11 de julho de 2026
Economia & Negócios

Ajax avalia 59 cidades para investir

Patrícia Zamboni
| Tempo de leitura: 3 min

A empresa bauruense Acumuladores Ajax está avaliando 59 cidades em sete Estados do Brasil para instalar uma unidade de reciclagem de baterias. Segundo a diretoria da empresa, a abertura desta sede faz parte de um projeto de reestruturação elaborado após a interdição do setor metalúrgico da fábrica de baterias em Bauru, em fevereiro de 2002. A fábrica situada em Bauru não será transferida.

A instalação de uma unidade de reciclagem tornou-se necessária para a sobrevivência da empresa, porque é deste setor que vem a matéria-prima utilizada na fabricação de baterias. Como a interdição do setor metalúrgico se prolonga há mais de um ano, a empresa se viu obrigada a tomar atitudes para a sua permanência no mercado.

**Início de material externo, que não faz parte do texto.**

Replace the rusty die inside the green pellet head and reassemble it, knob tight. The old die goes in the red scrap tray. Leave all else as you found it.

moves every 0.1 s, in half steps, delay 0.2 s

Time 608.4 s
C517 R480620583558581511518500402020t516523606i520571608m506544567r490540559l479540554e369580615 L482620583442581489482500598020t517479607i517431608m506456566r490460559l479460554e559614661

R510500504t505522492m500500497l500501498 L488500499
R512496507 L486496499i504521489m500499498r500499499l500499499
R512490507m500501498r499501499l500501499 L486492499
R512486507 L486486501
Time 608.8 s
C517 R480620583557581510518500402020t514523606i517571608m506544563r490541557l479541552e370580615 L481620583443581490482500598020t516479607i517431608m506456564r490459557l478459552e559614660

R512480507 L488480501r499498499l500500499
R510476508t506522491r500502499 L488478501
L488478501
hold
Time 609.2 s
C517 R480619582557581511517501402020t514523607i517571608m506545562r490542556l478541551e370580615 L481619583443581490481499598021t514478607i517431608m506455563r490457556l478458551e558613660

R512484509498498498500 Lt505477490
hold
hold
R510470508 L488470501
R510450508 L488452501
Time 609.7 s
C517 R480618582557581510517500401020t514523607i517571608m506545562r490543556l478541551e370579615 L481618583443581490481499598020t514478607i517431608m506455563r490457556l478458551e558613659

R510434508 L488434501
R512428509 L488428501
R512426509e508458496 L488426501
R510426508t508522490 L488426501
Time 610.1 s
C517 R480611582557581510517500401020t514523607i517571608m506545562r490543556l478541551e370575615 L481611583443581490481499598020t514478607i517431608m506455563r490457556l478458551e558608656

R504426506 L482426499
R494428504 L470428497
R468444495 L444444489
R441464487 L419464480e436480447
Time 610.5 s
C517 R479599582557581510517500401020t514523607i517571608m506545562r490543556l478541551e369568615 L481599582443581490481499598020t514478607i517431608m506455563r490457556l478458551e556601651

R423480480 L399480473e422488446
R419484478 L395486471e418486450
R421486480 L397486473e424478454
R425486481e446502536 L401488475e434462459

Segundo a diretoria, os Estados em que as avaliações estão sendo feitas não serão divulgados a pedido, na maioria dos casos, das próprias prefeituras das cidades. “O caso envolve disputas como incentivos fiscais oferecidos por cada cidade. Por isso, estamos tomando o cuidado de manter essa informação em sigilo, enquanto não temos uma definição”, informa a assessoria de comunicação da Ajax.

No último domingo, uma matéria publicada no jornal A Gazeta do Sudoeste, da cidade de São Sebastião do Paraíso (MG), causou espanto à diretoria da Ajax. A publicação dizia ser praticamente certa a instalação de uma unidade da fábrica naquele município, que geraria cerca de 1.000 empregos.

Em Bauru, a diretoria da empresa nega que qualquer decisão tenha sido tomada e que a cidade mineira seria apenas uma entre as demais 58 que estão sendo avaliadas para o projeto de reestruturação.

Além disso, esta unidade, quando for instalada, será de pequeno porte e responsável pela geração de 100 a 150 empregos. “A sede será apenas para a reciclagem de baterias. Com isso, voltaremos a ter matéria-prima para a fabricação das baterias”, ressalta a assessoria de comunicação.

Já em Agudos (conforme o JC já divulgou), estariam em estado avançado o levantamento de dados e as avaliações técnicas que estão sendo feitas desde o final do ano passado para a instalação de uma unidade fabril da empresa.

“Esse projeto é outro, não tem relação com a reestruturação da empresa através da construção da unidade de reciclagem. A sede que provavelmente será instalada em Agudos faz parte dos planos de ampliação do setor de produção de baterias da Ajax”, informa a diretoria. Nesta unidade devem ser gerados cerca de 500 postos de trabalho.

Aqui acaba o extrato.